Quality Measure, Optimal Subgroup. The interestingness of a subgroup in a numerical dataset is measured by a numerical value. We consider here the quality measure based on the mean introduced in [14]. Let \(p\) be a subgroup. The quality of \(p\) is given by: \(q^a_{mean}(p) = |ext(p)|^a \times (\mu _{ext(p)} - \mu _{ext(\emptyset )}), a \in [0,1]\). |ext(p)| denotes the cardinality of ext(p), \(\mu _{ext(p)}\) is the mean of the target label in the extent of \(p\), \(\mu _{ext(\emptyset )}\) is the mean of the target label in the overall dataset, and \(a\) is a parameter that controls the number of objects of the subgroups. Let \((G, M, T)\) be a numerical dataset, \(q\) a quality measure and \(P\) the set of all subgroups of \((G, M, T)\). A subgroup \(p \in P\) is said to be optimal iff \(\forall p' \in P: q(p') \le q(p)\).

Plant Growth Recipe and Optimization Measure. A plant growth recipe (M, P, T) is given by a set of numerical parameters \(M\) specifying the growing conditions thanks to intervals on numerical values, a numerical value \(P\) representing the number of stages of the growth cycle, and a numerical target label \(T\) to quantify the recipe quality. In a given recipe, each parameter of \(M\) is repeated \(P\) times s.t. we have \(|M| \times P\) numerical attributes. Our goal is to optimize recipes and we want to discover actionable patterns in the sense that delivering such patterns will support the design of new growing conditions. An optimization measure \(f\) quantifies the quality of an iteration. We are interested in the mean of the target label of the objects of the optimal subgroup after each iteration. The measure is given by \(f_{mean} = \frac{\sum _{i \in ext(p)}T(i)}{|ext(p)|}\) where \(T(i)\) is the value of the target label for object \(i\).

3 Related Work

Designing recipes that optimize a given target attribute (e.g., the mass, the energy cost) is often tackled by domain experts who exploit the scientific literature. However, in our setting, it has two major drawbacks.
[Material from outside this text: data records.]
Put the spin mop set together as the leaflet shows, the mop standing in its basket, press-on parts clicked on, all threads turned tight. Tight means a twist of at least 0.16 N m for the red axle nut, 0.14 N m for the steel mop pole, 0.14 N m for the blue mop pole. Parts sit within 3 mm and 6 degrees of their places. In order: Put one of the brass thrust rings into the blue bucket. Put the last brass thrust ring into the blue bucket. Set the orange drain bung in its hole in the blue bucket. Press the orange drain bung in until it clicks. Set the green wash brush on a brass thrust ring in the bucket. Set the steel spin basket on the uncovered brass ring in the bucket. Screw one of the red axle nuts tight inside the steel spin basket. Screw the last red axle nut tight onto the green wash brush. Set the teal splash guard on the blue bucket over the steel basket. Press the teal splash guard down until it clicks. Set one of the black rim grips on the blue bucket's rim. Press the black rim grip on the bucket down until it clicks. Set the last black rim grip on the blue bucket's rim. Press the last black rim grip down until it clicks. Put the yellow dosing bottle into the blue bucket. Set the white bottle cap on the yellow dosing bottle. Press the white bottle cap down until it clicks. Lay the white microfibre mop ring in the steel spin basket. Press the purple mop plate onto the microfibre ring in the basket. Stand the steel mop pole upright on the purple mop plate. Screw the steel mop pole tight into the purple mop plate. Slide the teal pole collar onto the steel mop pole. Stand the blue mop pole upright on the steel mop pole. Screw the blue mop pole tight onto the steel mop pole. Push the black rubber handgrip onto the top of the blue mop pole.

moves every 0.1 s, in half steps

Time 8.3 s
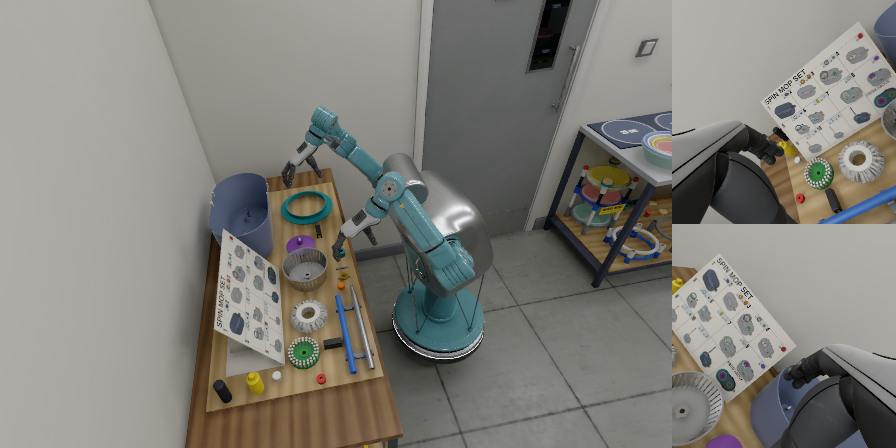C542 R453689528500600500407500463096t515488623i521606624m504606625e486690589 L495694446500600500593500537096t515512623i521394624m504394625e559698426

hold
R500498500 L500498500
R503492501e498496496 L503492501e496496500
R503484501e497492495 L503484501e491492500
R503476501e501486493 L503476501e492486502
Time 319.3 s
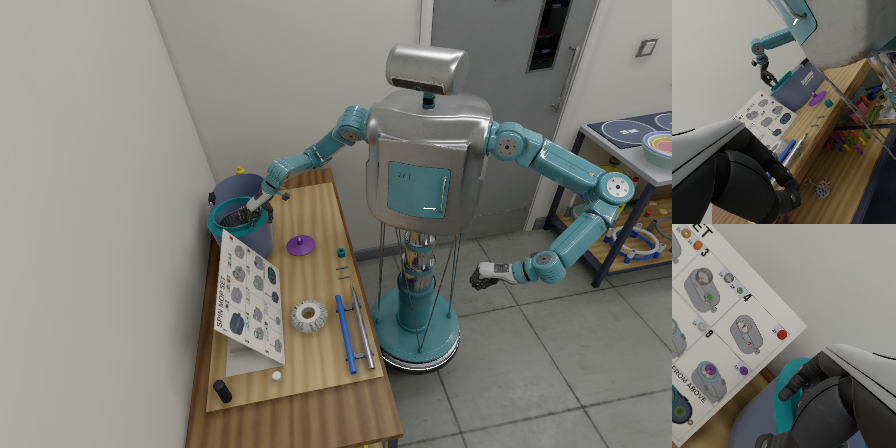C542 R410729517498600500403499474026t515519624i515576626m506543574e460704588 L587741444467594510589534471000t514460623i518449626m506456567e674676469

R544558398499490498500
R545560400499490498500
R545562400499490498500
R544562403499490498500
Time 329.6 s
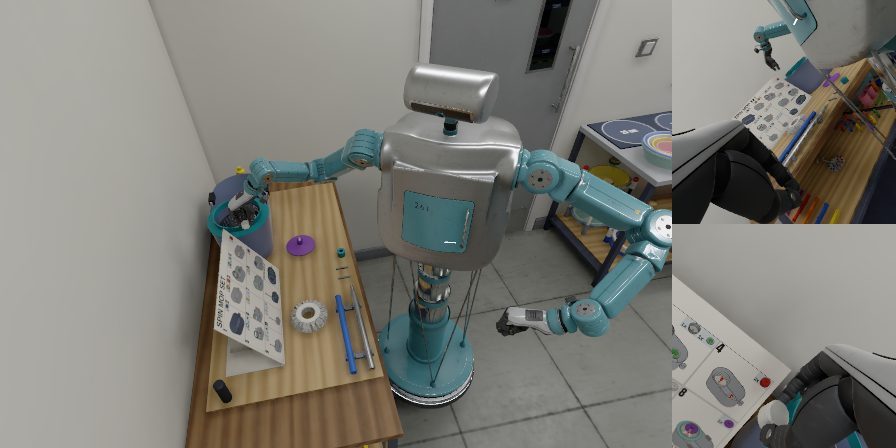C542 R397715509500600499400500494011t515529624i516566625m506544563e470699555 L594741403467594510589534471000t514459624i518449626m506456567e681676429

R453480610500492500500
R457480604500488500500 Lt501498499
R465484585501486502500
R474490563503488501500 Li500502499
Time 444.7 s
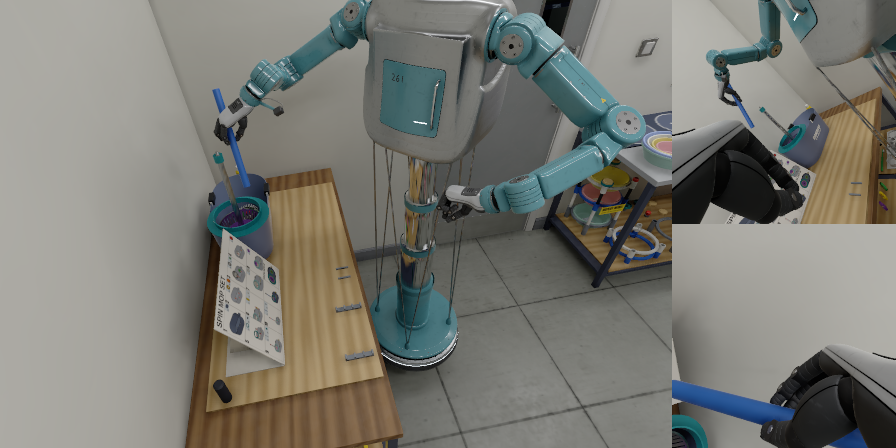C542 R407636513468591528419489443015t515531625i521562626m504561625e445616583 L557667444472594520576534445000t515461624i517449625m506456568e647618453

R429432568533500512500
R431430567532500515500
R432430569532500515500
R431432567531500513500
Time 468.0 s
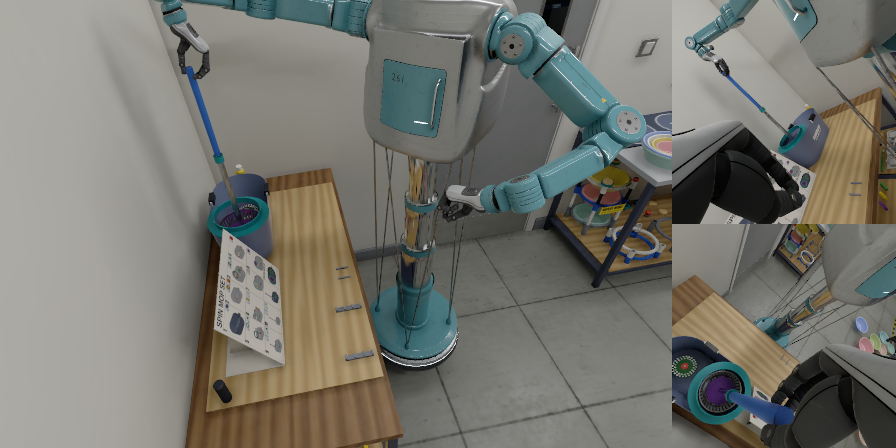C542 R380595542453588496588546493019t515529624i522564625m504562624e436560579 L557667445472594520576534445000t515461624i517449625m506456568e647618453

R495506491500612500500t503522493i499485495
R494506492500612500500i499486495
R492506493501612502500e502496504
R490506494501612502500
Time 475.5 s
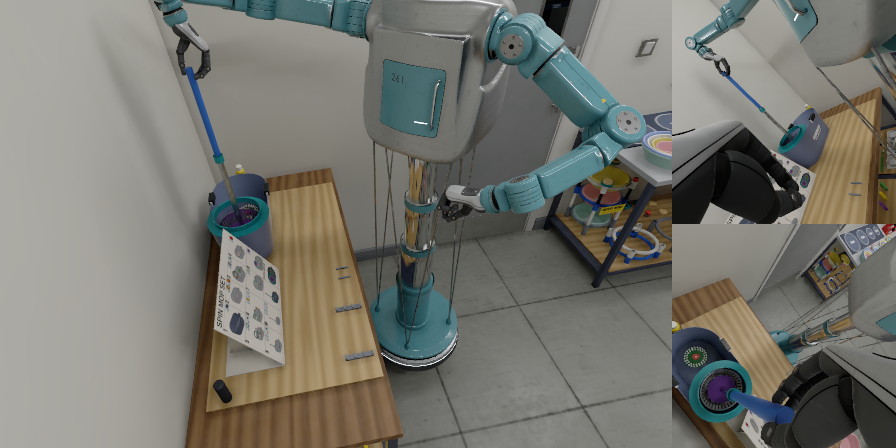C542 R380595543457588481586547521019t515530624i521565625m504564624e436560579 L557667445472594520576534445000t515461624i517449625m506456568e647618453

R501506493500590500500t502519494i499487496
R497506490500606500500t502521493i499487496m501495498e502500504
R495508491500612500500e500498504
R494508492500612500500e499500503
First, most of the literature remains oriented towards conventional growing conditions and farming methods. In urban farms, there are more parameters that can be controlled. Secondly, the amount of knowledge about plants is unbalanced from one plant to another. Therefore, relying only on expert knowledge for plant recipe optimization is not sufficient. We have an optimization problem and the need for a limited number of iterations. Indeed, experimenting with plant growth recipes is time consuming (i.e., asking for weeks or months). Therefore, we have to minimize the number of experiments that are needed to optimize a given recipe. There are two main families of methods addressing the problem of optimizing a function over numerical variables: direct and model-based [18]. For direct methods, the common idea is to apply various strategies to sequentially evaluate solutions in the search space of recipes. However such methods do not address the problem of minimizing the number of experiments. For model-based methods, the idea is to build a model simulating the ground truth using available data and then to use it to guide the search process. For instance, [9] introduced a solution for recipe optimization using this type of method with the goal of optimizing the flavor of plants. Their framework is based on using a surrogate model, in this case a Symbolic Regression [13]. It considers recipe optimization by means of a promising virtuous circle. However, it suffers from several shortcomings: there is no guarantee on the quality of the generated models (i.e., they may not be able to model correctly the ground truth), the number of tested parameters is small (only 3), and the ratio between the number of objects and the number of parameters in the data needs to be at least ten for Symbolic Regression [10]. Clearly, it would restrict the search to only a few parameters.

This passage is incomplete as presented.